Just another example of why I think the Financial Times is the best paper I've seen, bar none. (And, for full disclosure, I've written for them a few times in the past, though the remuneration was hardly at levels that could buy even temporary loyalty...)

Saturday, April 14, 2007

CA Points Fraud Finger at Founder

It only took some 390 pages for software company CA (in the past known as Computer Associates) to accuse its founder and former board chair Charles B. Wang of running one of the biggest shell games in town. For over ten years, the company alleges, he was basically the chef de cuisine in a company where cooking the books was the course du jour. Wang is blaming Sanjay Kumar, whom he personally installed in the office of CEO. Now the company says that this has cost it $500 million in fines and the trust and goodwill of employees and shareholders.

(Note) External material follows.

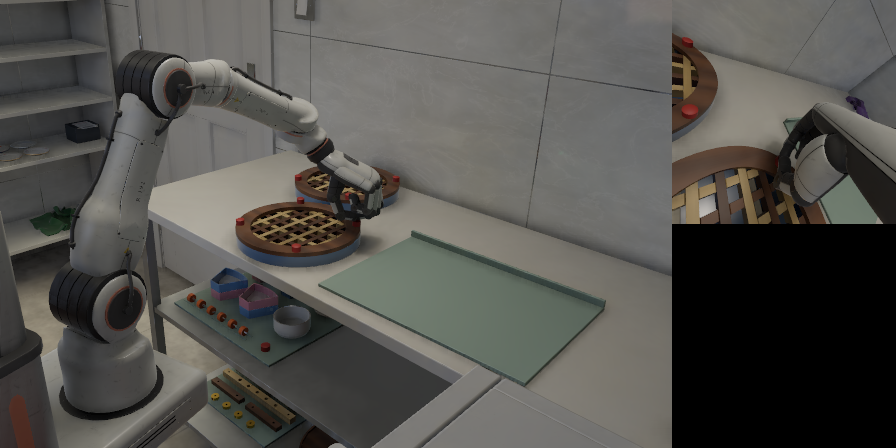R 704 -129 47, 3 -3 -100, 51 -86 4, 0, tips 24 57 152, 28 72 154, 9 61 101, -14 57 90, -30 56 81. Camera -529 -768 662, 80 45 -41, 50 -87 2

I also remember the company developing the reputation of being an enormous bottom feeder when it came to acquisitions, to taking over product lines to squeeze the profits dry and not invest any additional money, and to creating a lot of bad will among customers - which could certainly lead to poor stock prices. The company's woes are a legacy of many bad choices, period, and that sort of seeding doesn't go away too easily.

Friday, April 13, 2007

Firing Imus, Unacceptable Attitudes, and Corporate Cowardice

I understand why so many people are upset at radio talk show host Don Imus. There is certainly genuine outrage and in some, I suspect, also a desire to pay back previous personal conflicts. I can also understand why a company employing him might decide to fire him. I even understand how CBS would plan on one course of action and then, in the face of advertising pressure, choose another. What I do not understand is how Les Moonves, the network's CEO, can state:
At the same time, we wanted to take the time necessary to listen to the many diverse voices that were raised on this issue. In so doing, we have been trying, as best as is possible in such a complex and emotional environment, to determine what is, indeed, the right thing to do. I believe that in taking this action, we are doing the right thing.
Nonsense. This is not an action based on principle or strong feeling. If the advertisers hadn't bolted, Imus would still be behind a microphone. Moonves and CBS management can claim they were "revulsed" by Imus's insensitive and boorish remarks. But making cutting and even nasty comments is not unusual for the former host. No matter what else was going on in his mind, no matter what in his background, upbringing, or inclination might have slipped, the network had always looked the other way in the past. It gave him permission and I would guess even egged him on so long as the green kept coming in.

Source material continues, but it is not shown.